I recently returned to running my Warhammer Fantasy campaign after a long break. (My wife was in an accident a few months back, so gaming was out of the picture for a few months during the worst of her recovery.) I was pleasantly surprised how easy it was to pick back up, despite the overall complexity of the system.
In last week's session, my players headed somewhere a little off the map. I'm running The Enemy Within (a published campaign from FFG), but with some extra subplots generated by the PCs during character creation. The father of one of the PCs has been added as an extra villain, and the PCs had an opportunity last week to break into his property while he was away. I had done some prep for such an eventuality, but that prep was done over 6 months ago and wasn't terribly fresh in my mind. I had to improvise a bit.
The evil father had dabbled in necromancy, tragically raising his dead wife from the grave as a bound ghoul. Now the PCs were breaking in while the father was away, and the undead mother was home. The PCs, of course, didn't know she was no longer dead.
I grabbed the bound ghoul card/sheet, but it's really more intended as a sidekick than a stand-alone fight. It's the necromancer's equivalent of the Ratcatcher's Small But Vicious Dog. I needed to dial it up a notch, and in a hurry, so I grabbed some extra cards while the PCs were plotting the break-in. I also boosted the ghouls Fear rating to Terror 2 on the basis that undead you knew in life are more traumatic and horrifying than just generic monsters.
The most important card I added (and the only one that got used) was "Half-Dead". It's from the Dreadfleet Print On Demand set. That set wasn't particularly well-received by the Warhammer community. For one thing, it was basically a marketing gimmick, being a cross-over product between a very expensive RPG and a very expensive board game. For another, it had power balance issues. This POD had 3 types of cards in it: Ridiculously high-level NPCs, ridiculously high-powered actions intended for use by those NPCs, and terrain cards which included 1 ridiculously high-powered captain's quarters. Assuming that you're aware the power level is through the roof, and willing to accept whatever ripple effects that has, it's got some interesting material.
Half-Dead is an attack card that can only be played when the attacker is dead or KO'd. It's your clichéd monster-movie ender, where the badguy they just killed suddenly lurches up for one or two more quick attacks. The villain recovers wounds, stress, and fatigue when they make the attack. The action doesn't recharge until the end of the encounter.... but that means the villain is technically unkillable.
My players broke in, failed some Terror checks and loaded up on Stress and Fatigue. The PC whose mother it was actually got to the point of the next Stress would make him pass out and the next Fatigue would give him an Insanity. Party Tension went up every time the others attacked his mom. They got to Tension space #9, and on space #10 everyone would have suffered 1 Stress and Fatigue. That was deliciously intense, and fit the scene rather well. If not for the PC Priest using a blessing that reduced Stress and Fatigue in the middle of the fight, things would have ended poorly.
They killed the undead mother. The son grabbed her lifeless body and sobbed uncontrollably.

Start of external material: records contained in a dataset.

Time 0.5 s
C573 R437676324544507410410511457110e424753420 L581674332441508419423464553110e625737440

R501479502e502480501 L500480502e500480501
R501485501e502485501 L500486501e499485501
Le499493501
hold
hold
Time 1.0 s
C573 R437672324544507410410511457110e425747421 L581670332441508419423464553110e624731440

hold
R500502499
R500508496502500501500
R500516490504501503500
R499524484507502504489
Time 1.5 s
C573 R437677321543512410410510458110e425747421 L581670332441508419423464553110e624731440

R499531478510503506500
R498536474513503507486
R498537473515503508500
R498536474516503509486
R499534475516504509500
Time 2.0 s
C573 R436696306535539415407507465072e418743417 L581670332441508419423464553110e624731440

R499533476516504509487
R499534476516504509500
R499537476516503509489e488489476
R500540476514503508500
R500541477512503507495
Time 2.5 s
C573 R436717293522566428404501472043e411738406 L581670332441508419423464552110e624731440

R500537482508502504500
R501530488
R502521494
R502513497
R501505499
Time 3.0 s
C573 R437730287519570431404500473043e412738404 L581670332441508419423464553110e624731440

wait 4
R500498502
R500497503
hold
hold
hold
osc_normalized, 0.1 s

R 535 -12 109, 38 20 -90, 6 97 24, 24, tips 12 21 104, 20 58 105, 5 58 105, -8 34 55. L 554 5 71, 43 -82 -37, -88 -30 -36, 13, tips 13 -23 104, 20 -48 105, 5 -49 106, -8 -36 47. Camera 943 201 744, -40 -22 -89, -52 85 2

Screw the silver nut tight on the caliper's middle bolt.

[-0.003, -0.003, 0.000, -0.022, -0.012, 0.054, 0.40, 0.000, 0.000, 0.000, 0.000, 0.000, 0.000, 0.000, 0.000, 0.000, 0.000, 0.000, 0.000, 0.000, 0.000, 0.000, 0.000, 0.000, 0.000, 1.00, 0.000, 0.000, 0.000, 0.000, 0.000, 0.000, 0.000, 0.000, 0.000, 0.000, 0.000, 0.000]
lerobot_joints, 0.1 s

That's when I broke out the Half-Dead card, which the players didn't even not existed. At this point, the son had critical wounds and a disease from a previous scene, plus was right on the edge of insanity. It would have been a perfectly fine decision to have his undead mom take a bite out of him right then and there... but I've picked on this particular PC for several sessions in a row (as evidenced by the Crits and Diseases), so it was about time I be nice... well, as nice as you can be in the scene where you reveal that the character's father turned his mother into an unholy creature of the night.
So instead of ripping out his throat, momma protects him. "I won't let you hurt my baby boy!" she howls as she claws the face of his axe-wielding dwarven buddy standing right next to them.

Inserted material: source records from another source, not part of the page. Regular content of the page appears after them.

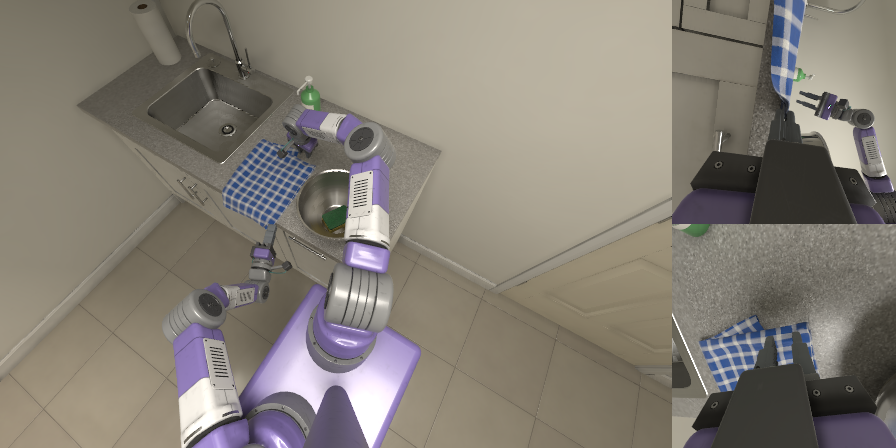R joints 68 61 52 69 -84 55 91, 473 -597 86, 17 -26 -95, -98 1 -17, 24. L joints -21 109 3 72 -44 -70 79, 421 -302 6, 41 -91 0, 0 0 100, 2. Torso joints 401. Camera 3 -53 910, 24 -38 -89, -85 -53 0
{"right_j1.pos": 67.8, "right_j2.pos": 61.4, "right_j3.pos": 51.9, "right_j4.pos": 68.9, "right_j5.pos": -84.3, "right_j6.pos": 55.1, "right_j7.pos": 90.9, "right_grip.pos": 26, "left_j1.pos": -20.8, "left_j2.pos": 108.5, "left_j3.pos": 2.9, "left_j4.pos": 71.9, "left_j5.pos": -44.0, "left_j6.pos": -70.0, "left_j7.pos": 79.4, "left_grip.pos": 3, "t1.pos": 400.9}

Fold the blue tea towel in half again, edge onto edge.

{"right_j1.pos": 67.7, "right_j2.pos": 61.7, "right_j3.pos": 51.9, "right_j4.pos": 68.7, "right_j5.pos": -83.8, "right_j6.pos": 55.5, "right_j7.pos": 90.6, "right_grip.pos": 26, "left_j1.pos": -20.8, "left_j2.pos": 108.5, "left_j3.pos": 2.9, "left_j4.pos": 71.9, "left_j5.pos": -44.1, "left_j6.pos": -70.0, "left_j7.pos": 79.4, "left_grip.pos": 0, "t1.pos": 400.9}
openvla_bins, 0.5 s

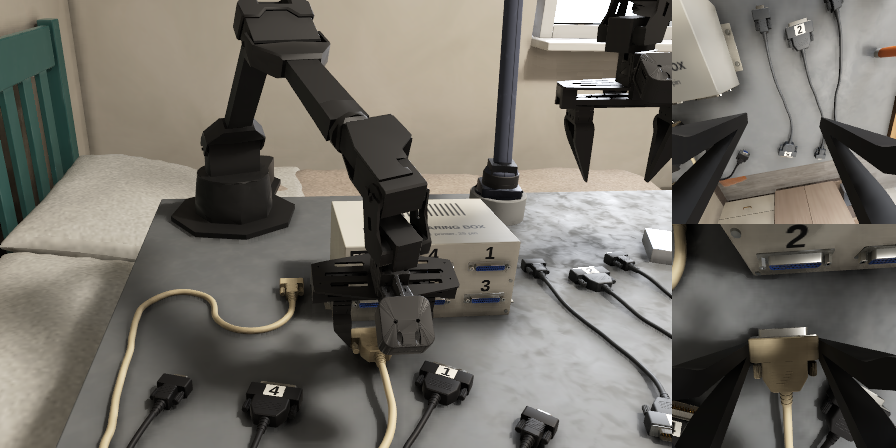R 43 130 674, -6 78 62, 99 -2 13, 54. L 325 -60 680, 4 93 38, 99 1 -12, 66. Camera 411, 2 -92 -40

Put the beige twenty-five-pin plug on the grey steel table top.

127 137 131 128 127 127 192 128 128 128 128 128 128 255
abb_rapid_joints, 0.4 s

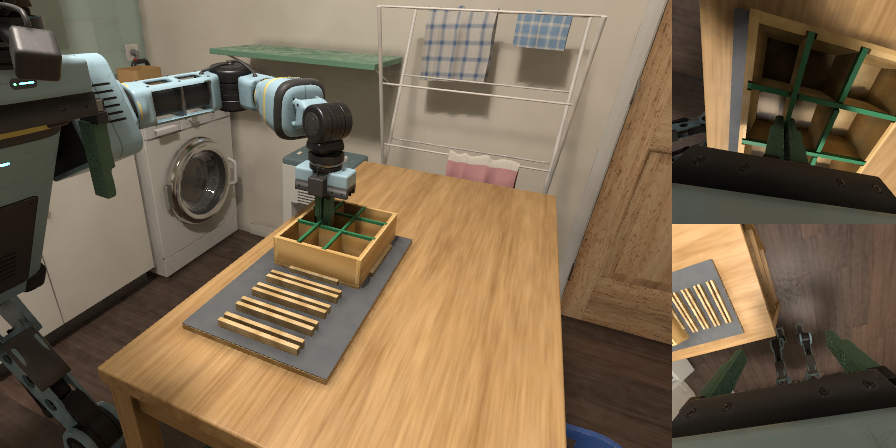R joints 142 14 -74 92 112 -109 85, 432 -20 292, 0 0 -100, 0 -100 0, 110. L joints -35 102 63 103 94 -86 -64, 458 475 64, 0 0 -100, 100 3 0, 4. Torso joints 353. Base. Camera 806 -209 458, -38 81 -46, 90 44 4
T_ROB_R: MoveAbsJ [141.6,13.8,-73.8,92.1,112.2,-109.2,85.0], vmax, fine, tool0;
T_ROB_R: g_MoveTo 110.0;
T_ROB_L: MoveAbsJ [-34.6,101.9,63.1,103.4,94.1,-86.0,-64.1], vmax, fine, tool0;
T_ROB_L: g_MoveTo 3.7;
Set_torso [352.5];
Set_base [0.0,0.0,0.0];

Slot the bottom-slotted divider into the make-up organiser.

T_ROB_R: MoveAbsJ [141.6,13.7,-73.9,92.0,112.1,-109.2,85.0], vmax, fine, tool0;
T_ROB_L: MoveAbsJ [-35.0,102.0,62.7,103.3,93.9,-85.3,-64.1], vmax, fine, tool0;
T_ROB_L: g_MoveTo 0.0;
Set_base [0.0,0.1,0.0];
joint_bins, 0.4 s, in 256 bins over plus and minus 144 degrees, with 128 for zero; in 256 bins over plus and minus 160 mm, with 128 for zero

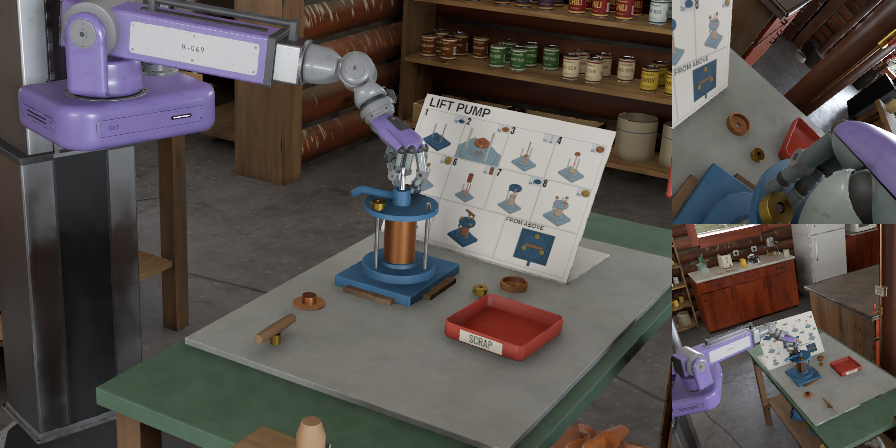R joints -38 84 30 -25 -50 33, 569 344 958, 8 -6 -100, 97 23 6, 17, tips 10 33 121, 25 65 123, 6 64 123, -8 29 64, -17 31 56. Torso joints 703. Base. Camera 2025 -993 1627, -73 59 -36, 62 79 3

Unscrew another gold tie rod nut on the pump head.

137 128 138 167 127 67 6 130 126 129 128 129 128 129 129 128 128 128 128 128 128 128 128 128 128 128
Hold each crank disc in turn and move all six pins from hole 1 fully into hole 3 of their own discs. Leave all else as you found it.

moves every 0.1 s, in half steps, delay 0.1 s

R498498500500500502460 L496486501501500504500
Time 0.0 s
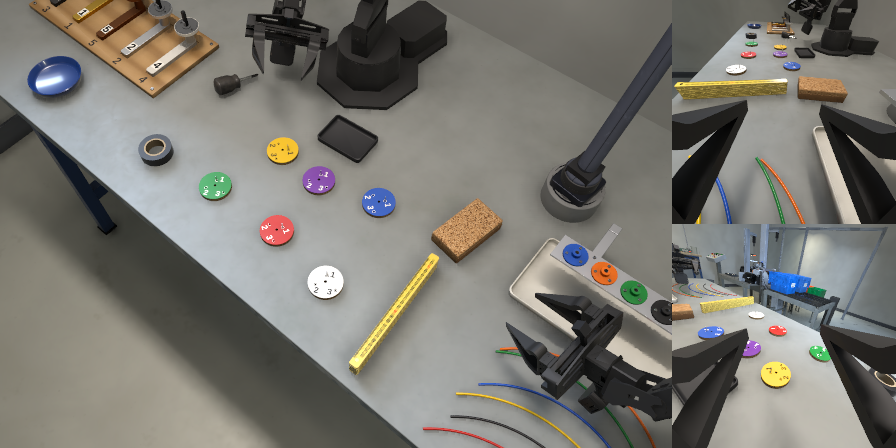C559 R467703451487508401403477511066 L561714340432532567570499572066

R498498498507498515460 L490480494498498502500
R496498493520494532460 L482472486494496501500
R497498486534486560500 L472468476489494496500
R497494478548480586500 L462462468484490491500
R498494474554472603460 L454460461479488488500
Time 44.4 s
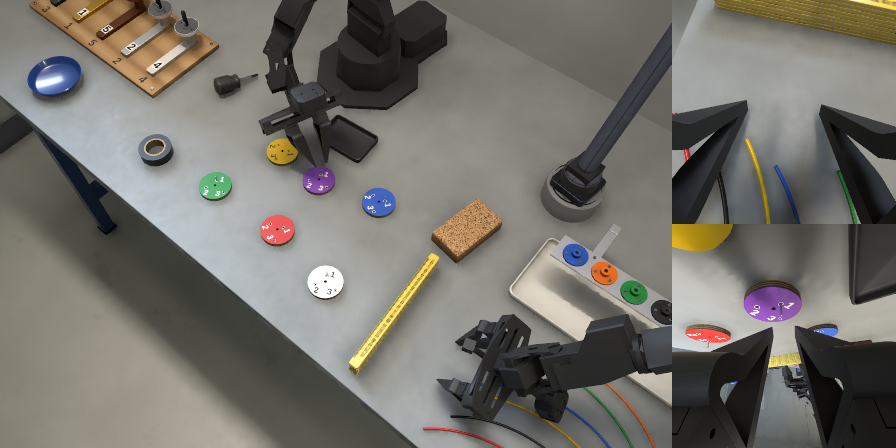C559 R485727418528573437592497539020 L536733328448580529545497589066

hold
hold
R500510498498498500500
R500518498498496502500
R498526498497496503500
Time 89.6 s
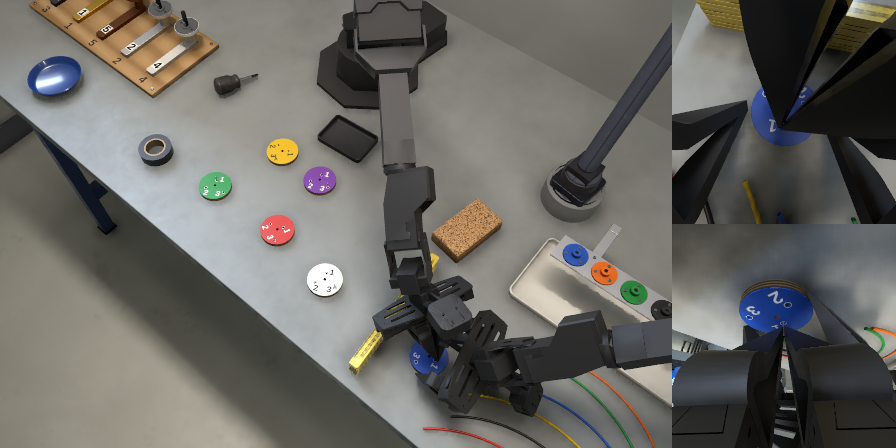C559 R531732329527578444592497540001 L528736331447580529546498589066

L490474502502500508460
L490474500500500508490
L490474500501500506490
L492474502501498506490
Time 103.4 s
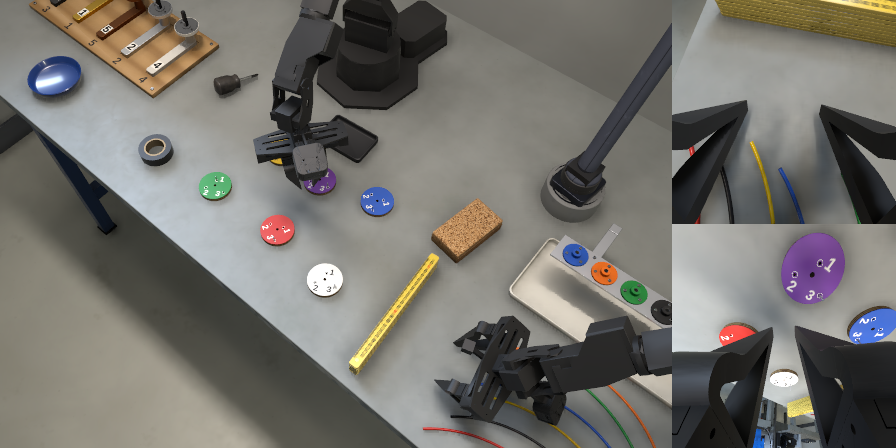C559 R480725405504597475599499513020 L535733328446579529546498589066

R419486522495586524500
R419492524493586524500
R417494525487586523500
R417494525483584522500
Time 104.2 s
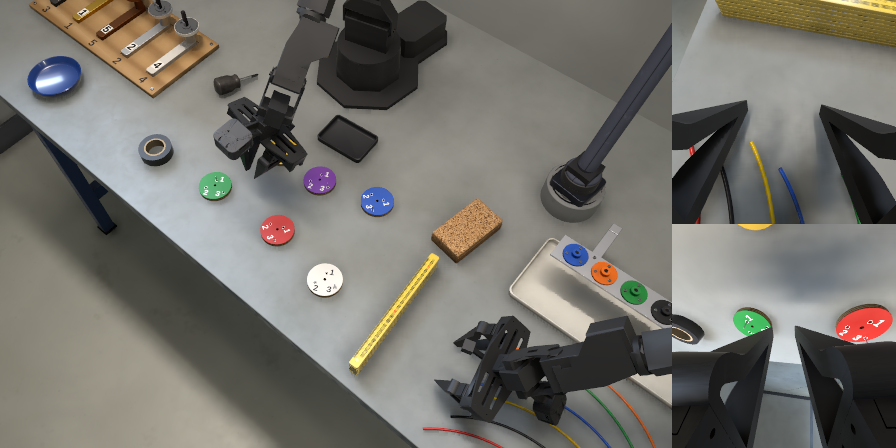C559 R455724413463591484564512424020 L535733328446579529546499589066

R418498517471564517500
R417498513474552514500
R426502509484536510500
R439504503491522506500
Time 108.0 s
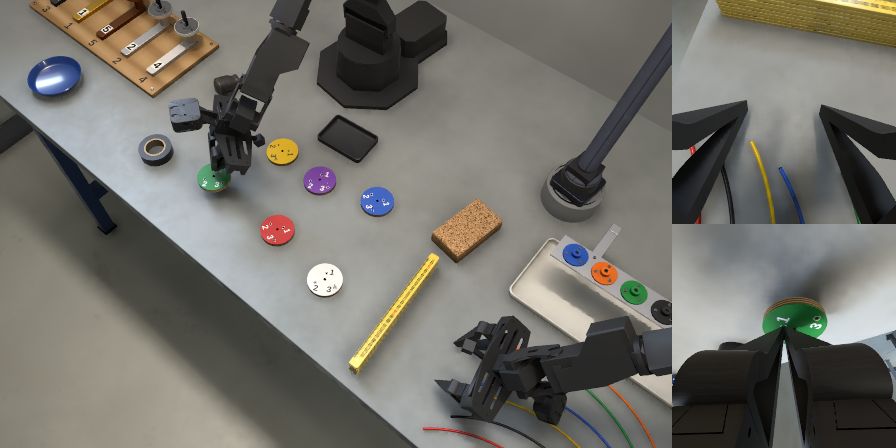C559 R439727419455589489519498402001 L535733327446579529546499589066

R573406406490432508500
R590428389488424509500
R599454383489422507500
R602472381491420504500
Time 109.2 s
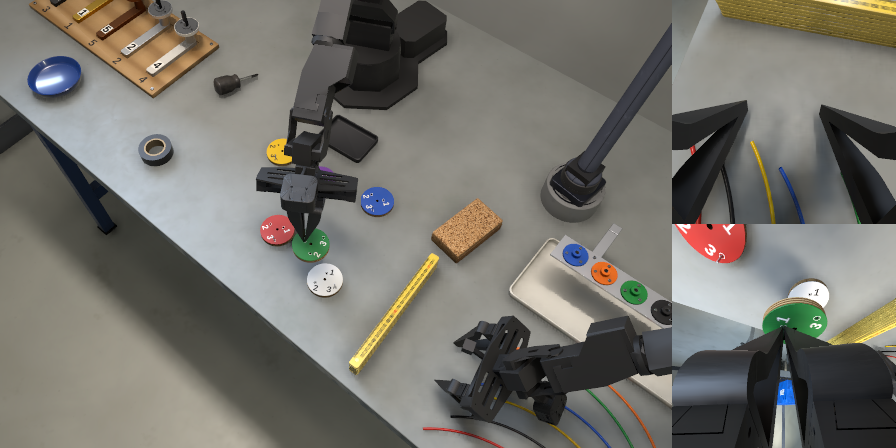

Half-Dead doesn't restore a lot of Wounds, so she went down to the next hit. Then they beheaded the corpse. All this struggling was enough noise to wake the servants, so the PCs flee into the night.
A few minutes later, they realize they left damning evidence at the scene, so half the party sneaks back onto the property. The encounter had officially ended, so the headless corpse could use Half-Dead again... and since it was undead, being headless was at most a minor inconvenience.

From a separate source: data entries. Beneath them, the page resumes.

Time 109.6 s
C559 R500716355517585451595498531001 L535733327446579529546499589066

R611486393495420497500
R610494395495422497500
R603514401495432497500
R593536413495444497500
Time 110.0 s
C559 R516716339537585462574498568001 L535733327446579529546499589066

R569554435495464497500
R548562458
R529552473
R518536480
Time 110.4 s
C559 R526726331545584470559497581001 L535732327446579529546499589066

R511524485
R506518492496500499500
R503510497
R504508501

They had to kill her a third time. Then they burned her, and the building, to the ground. No more evidence.
Technically the Half-Dead card as phrased would let the pile of ash attack them in the next scene (I said the Dreadfleet POD had power-balance issues), but felt like it had done enough already.
Good game all around. Very memorable and tense.
Later that same session, our Dwarven Runesmith was dishonored and became a TrollSlayer, but I'll save that story for another time.